Speaking personally, I don't regret the decision to drop the weekly threat. I thought it was just a little bit silly, though I could see the point in it if you viewed it purely as a challenge to a species that is regarded as hopelessly inferior ("See if you can work this one out, pathetic earthlings!"). The trouble is that as Kambei says, these Mysterons are rather more vicious than the last incarnation. They play to win - and that raises questions in my mind about just how realistic that scenario is. Why? Because - and I've also said this elsewhere - they've already demonstrated capabilities that can't realistically be countered. If they wanted to destroy us utterly, they could do it. Cloudbase/Skybase is a phenomenally complex piece of engineering: assimilate just one key component of it, and/or a few key humans on board it, and you could almost certainly destroy it within minutes - and the same argument applies to any of the mountains of WMDs that mankind has accumulated around the globe over the years. The major population centres of Earth could be reduced to toxic piles of radioctive rubble in no time flat.
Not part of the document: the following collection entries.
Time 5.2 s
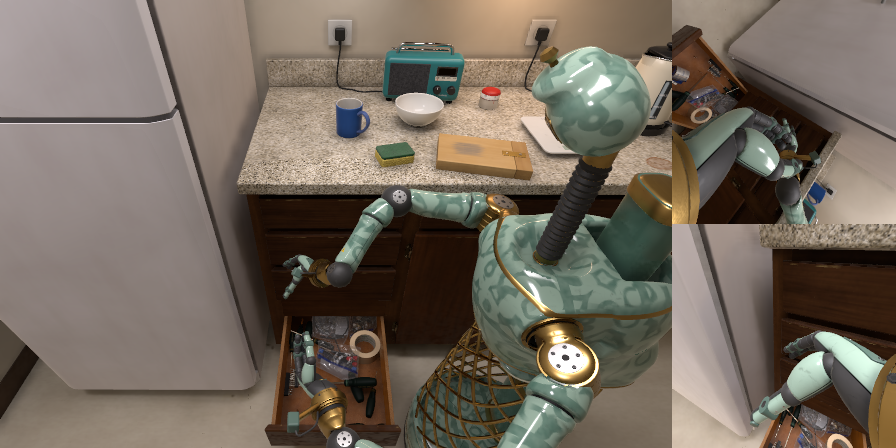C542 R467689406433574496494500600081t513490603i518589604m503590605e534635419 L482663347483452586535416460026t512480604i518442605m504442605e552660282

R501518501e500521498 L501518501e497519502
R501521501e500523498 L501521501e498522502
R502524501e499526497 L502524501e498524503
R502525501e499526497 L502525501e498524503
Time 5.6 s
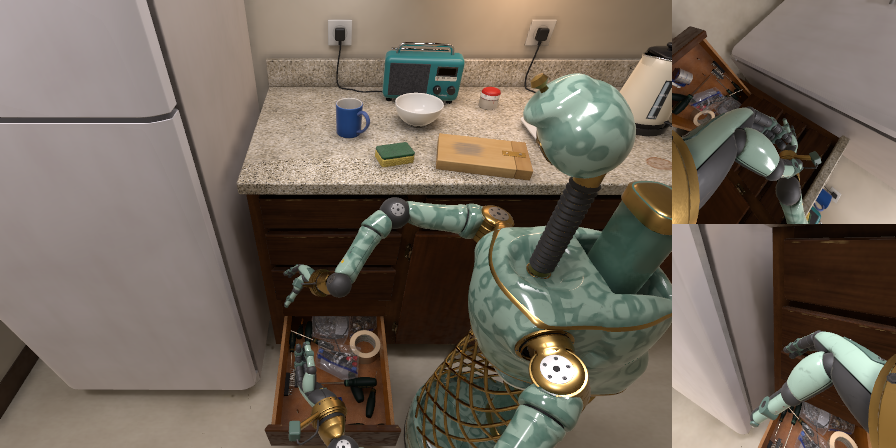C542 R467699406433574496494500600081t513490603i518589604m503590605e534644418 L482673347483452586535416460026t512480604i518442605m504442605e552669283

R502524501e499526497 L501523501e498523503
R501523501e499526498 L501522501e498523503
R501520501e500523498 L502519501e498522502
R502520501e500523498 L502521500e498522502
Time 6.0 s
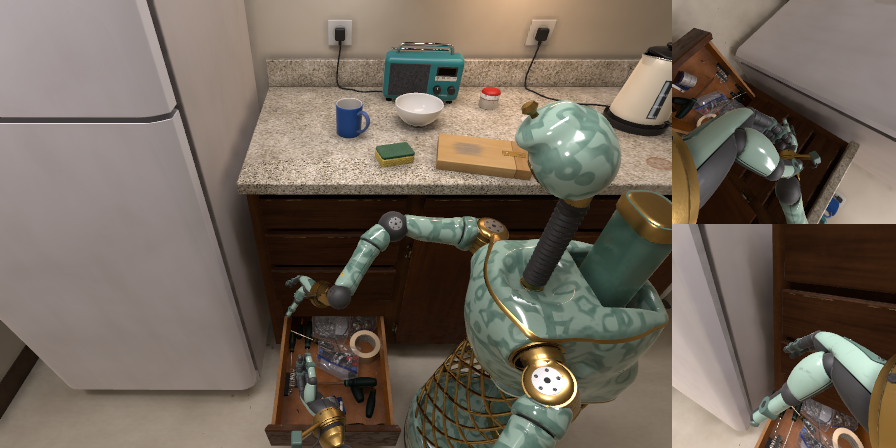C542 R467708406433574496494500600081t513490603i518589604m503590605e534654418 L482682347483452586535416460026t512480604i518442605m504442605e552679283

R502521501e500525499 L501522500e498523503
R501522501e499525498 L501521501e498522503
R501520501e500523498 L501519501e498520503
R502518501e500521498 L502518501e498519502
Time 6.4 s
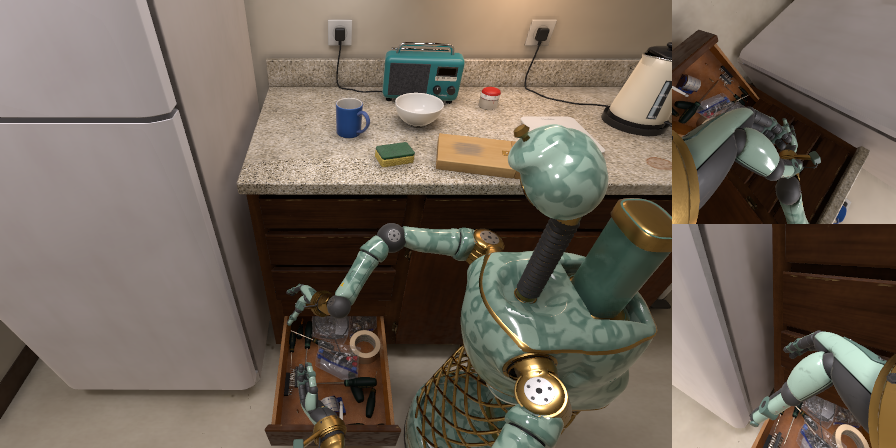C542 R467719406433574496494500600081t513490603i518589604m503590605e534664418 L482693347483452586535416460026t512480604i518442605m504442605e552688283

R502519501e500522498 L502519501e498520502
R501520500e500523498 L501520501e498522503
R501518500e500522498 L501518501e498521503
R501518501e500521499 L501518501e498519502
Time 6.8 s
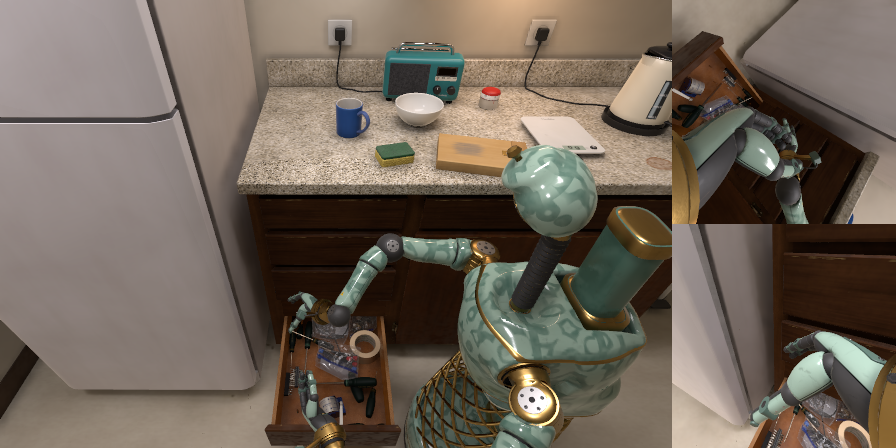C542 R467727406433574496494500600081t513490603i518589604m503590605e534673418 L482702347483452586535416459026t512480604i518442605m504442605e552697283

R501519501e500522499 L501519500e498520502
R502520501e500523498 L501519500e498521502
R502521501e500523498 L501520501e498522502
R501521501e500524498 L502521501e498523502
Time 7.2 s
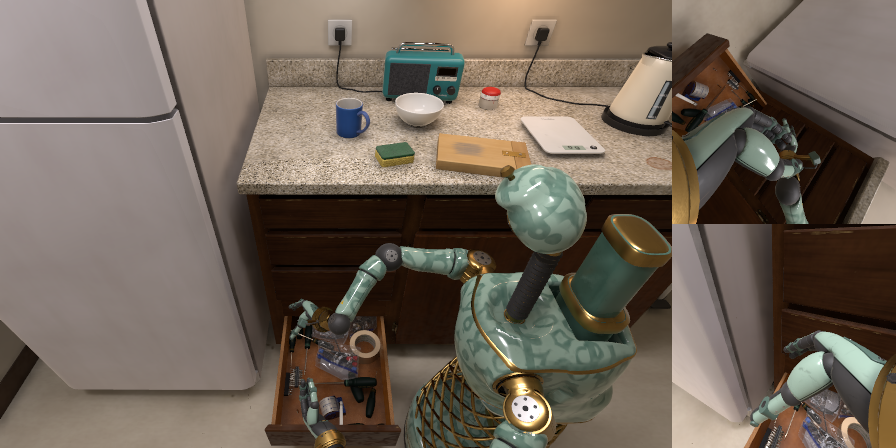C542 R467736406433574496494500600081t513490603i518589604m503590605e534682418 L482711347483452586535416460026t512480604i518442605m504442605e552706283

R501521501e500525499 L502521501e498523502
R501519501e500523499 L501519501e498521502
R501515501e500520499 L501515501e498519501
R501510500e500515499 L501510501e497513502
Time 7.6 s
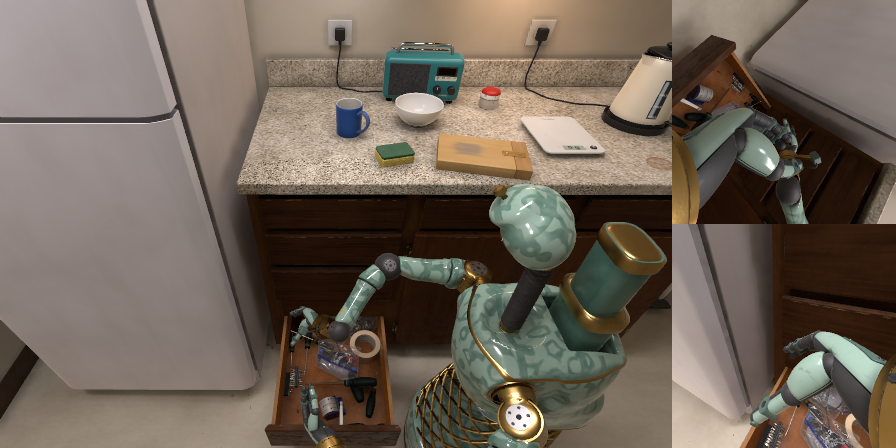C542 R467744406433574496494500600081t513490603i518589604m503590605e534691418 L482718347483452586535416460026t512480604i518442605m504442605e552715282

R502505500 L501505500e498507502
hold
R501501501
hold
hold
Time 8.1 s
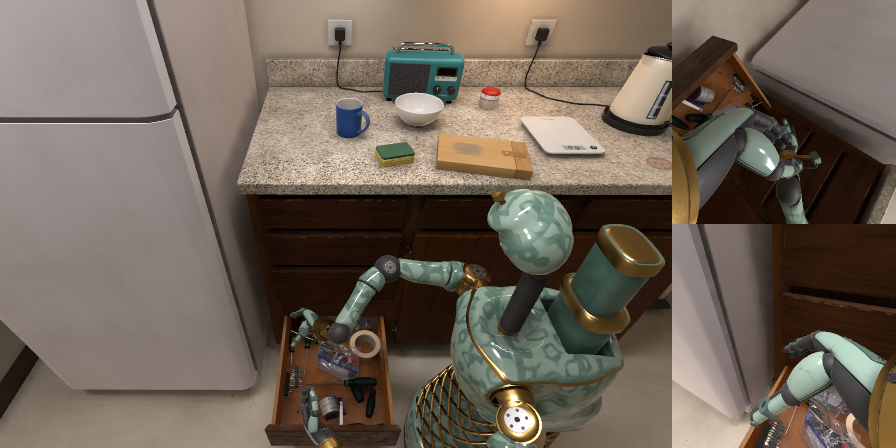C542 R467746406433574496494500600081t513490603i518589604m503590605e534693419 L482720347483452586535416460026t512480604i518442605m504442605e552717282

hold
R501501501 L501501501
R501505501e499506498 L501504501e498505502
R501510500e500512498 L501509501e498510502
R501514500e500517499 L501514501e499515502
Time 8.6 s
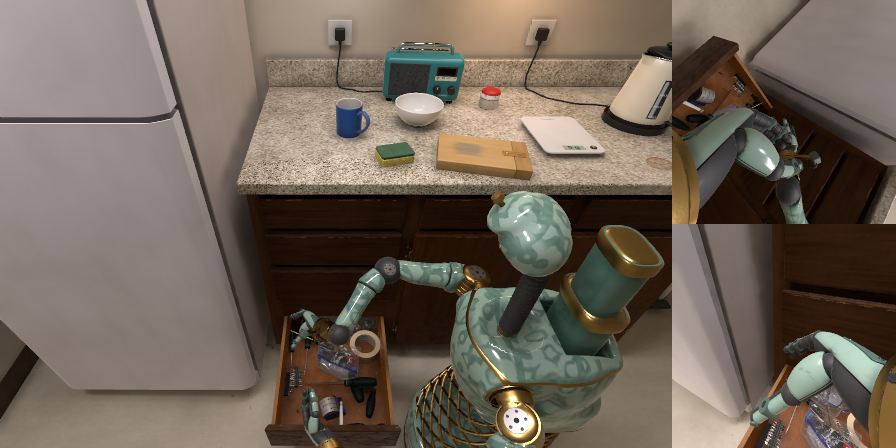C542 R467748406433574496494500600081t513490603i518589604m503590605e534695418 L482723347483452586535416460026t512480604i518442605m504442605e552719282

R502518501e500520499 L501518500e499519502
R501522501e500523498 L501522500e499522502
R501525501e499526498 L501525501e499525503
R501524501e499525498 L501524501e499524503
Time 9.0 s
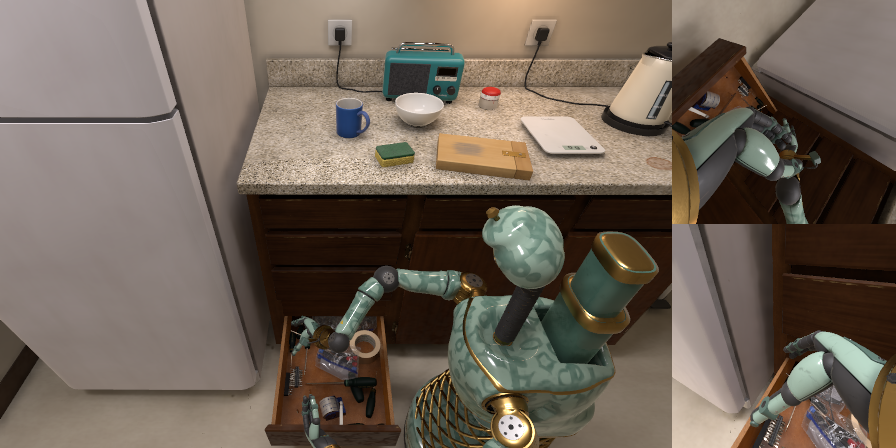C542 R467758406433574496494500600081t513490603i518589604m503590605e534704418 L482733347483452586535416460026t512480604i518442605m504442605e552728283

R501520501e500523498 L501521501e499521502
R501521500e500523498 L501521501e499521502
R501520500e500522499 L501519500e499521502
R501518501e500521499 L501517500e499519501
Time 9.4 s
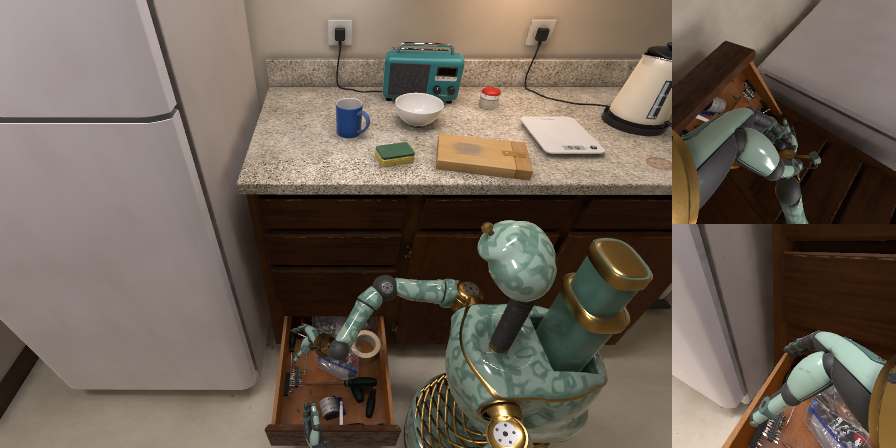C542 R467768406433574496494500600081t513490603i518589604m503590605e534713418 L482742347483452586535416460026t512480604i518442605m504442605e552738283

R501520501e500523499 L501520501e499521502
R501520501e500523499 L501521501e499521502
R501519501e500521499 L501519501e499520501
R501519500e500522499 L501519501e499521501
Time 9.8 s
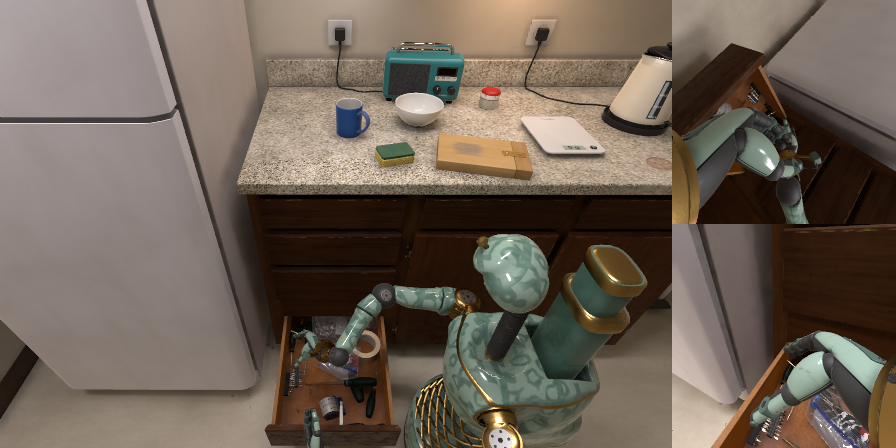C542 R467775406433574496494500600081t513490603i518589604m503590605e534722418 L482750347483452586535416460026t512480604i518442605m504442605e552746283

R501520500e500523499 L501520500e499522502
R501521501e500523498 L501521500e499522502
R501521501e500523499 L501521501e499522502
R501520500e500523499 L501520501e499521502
I have to believe therefore in both the original series and the new one that the Mysterons aren't really serious about this war at all. It's a nasty little game they're playing, for reasons that have never properly been explained - and to me, that one point is the single most unsatisfactory aspect of the concept of the Mysterons as they're portrayed in the new series. In the original series I could accept the situation presented, albeit with a large pinch of salt, but not really in the new one. It seems to me that either it should be made clear that the Mysterons are voluntarily limiting their actions, or it should be established that Spectrum have developed the means to prevent them (if they try hard enough) from initiating any truly apocalyptic scenarios.